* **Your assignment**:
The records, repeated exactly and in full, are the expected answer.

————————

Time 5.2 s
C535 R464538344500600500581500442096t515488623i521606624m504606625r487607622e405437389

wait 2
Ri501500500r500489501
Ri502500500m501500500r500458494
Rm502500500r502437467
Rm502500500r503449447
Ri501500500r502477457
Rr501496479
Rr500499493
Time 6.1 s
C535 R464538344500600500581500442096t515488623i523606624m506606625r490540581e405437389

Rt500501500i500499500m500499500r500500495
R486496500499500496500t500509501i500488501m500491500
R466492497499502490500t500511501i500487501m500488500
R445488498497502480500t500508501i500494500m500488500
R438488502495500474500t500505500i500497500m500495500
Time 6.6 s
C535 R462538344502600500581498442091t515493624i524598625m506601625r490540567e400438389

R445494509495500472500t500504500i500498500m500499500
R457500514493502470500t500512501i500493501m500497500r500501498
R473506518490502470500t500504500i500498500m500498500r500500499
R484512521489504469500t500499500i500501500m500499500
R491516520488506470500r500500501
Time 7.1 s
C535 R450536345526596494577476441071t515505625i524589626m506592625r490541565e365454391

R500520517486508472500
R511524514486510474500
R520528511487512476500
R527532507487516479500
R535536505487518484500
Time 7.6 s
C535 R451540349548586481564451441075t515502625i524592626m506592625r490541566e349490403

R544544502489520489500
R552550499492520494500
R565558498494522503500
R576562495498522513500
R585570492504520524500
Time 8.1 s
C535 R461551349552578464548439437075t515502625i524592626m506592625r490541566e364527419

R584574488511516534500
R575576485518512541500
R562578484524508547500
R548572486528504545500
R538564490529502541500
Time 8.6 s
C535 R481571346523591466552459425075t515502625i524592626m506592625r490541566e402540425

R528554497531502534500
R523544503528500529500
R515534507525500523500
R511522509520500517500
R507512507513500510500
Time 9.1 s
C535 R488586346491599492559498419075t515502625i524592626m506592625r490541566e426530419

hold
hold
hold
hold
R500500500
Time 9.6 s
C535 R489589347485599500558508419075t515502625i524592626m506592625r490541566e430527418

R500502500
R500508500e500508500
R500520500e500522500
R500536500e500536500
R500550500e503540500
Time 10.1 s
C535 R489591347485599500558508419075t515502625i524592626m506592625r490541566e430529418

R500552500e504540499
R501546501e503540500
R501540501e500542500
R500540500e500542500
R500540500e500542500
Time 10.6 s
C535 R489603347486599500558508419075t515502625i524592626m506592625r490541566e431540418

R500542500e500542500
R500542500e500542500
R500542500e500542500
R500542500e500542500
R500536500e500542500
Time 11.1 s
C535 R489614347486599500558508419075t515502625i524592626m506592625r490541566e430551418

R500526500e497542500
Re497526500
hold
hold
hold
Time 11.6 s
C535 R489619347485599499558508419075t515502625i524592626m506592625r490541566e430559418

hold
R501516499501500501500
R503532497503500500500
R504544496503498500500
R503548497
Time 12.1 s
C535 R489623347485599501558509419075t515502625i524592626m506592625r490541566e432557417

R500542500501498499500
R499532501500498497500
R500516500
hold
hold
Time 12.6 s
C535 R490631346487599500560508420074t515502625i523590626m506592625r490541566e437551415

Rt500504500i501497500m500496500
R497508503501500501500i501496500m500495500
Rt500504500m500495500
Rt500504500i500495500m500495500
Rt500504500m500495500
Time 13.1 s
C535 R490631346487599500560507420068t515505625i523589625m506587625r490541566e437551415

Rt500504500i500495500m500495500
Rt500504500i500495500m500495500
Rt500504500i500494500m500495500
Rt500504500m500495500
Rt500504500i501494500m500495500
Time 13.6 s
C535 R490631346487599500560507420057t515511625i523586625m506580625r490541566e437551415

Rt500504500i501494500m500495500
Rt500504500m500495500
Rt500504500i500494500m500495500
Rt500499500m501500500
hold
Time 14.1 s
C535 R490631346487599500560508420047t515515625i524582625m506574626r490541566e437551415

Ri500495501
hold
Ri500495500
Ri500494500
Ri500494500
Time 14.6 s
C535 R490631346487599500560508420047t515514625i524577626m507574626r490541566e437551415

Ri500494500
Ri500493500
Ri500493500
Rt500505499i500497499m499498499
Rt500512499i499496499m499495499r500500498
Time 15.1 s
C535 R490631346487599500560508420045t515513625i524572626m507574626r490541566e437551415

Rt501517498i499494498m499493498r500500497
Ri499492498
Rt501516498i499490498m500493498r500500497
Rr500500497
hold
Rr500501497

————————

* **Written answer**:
Time 5.2 s
C535 R464538344500600500581500442096t515488623i521606624m504606625r487607622e405437389

wait 2
Ri501500500r500489501
Ri502500500m501500500r500458494
Rm502500500r502437467
Rm502500500r503449447
Ri501500500r502477457
Rr501496479
Rr500499493
Time 6.1 s
C535 R464538344500600500581500442096t515488623i523606624m506606625r490540581e405437389

Rt500501500i500499500m500499500r500500495
R486496500499500496500t500509501i500488501m500491500
R466492497499502490500t500511501i500487501m500488500
R445488498497502480500t500508501i500494500m500488500
R438488502495500474500t500505500i500497500m500495500
Time 6.6 s
C535 R462538344502600500581498442091t515493624i524598625m506601625r490540567e400438389

R445494509495500472500t500504500i500498500m500499500
R457500514493502470500t500512501i500493501m500497500r500501498
R473506518490502470500t500504500i500498500m500498500r500500499
R484512521489504469500t500499500i500501500m500499500
R491516520488506470500r500500501
Time 7.1 s
C535 R450536345526596494577476441071t515505625i524589626m506592625r490541565e365454391

R500520517486508472500
R511524514486510474500
R520528511487512476500
R527532507487516479500
R535536505487518484500
Time 7.6 s
C535 R451540349548586481564451441075t515502625i524592626m506592625r490541566e349490403

R544544502489520489500
R552550499492520494500
R565558498494522503500
R576562495498522513500
R585570492504520524500
Time 8.1 s
C535 R461551349552578464548439437075t515502625i524592626m506592625r490541566e364527419

R584574488511516534500
R575576485518512541500
R562578484524508547500
R548572486528504545500
R538564490529502541500
Time 8.6 s
C535 R481571346523591466552459425075t515502625i524592626m506592625r490541566e402540425

R528554497531502534500
R523544503528500529500
R515534507525500523500
R511522509520500517500
R507512507513500510500
Time 9.1 s
C535 R488586346491599492559498419075t515502625i524592626m506592625r490541566e426530419

hold
hold
hold
hold
R500500500
Time 9.6 s
C535 R489589347485599500558508419075t515502625i524592626m506592625r490541566e430527418

R500502500
R500508500e500508500
R500520500e500522500
R500536500e500536500
R500550500e503540500
Time 10.1 s
C535 R489591347485599500558508419075t515502625i524592626m506592625r490541566e430529418

R500552500e504540499
R501546501e503540500
R501540501e500542500
R500540500e500542500
R500540500e500542500
Time 10.6 s
C535 R489603347486599500558508419075t515502625i524592626m506592625r490541566e431540418

R500542500e500542500
R500542500e500542500
R500542500e500542500
R500542500e500542500
R500536500e500542500
Time 11.1 s
C535 R489614347486599500558508419075t515502625i524592626m506592625r490541566e430551418

R500526500e497542500
Re497526500
hold
hold
hold
Time 11.6 s
C535 R489619347485599499558508419075t515502625i524592626m506592625r490541566e430559418

hold
R501516499501500501500
R503532497503500500500
R504544496503498500500
R503548497
Time 12.1 s
C535 R489623347485599501558509419075t515502625i524592626m506592625r490541566e432557417

R500542500501498499500
R499532501500498497500
R500516500
hold
hold
Time 12.6 s
C535 R490631346487599500560508420074t515502625i523590626m506592625r490541566e437551415

Rt500504500i501497500m500496500
R497508503501500501500i501496500m500495500
Rt500504500m500495500
Rt500504500i500495500m500495500
Rt500504500m500495500
Time 13.1 s
C535 R490631346487599500560507420068t515505625i523589625m506587625r490541566e437551415

Rt500504500i500495500m500495500
Rt500504500i500495500m500495500
Rt500504500i500494500m500495500
Rt500504500m500495500
Rt500504500i501494500m500495500
Time 13.6 s
C535 R490631346487599500560507420057t515511625i523586625m506580625r490541566e437551415

Rt500504500i501494500m500495500
Rt500504500m500495500
Rt500504500i500494500m500495500
Rt500499500m501500500
hold
Time 14.1 s
C535 R490631346487599500560508420047t515515625i524582625m506574626r490541566e437551415

Ri500495501
hold
Ri500495500
Ri500494500
Ri500494500
Time 14.6 s
C535 R490631346487599500560508420047t515514625i524577626m507574626r490541566e437551415

Ri500494500
Ri500493500
Ri500493500
Rt500505499i500497499m499498499
Rt500512499i499496499m499495499r500500498
Time 15.1 s
C535 R490631346487599500560508420045t515513625i524572626m507574626r490541566e437551415

Rt501517498i499494498m499493498r500500497
Ri499492498
Rt501516498i499490498m500493498r500500497
Rr500500497
hold
Rr500501497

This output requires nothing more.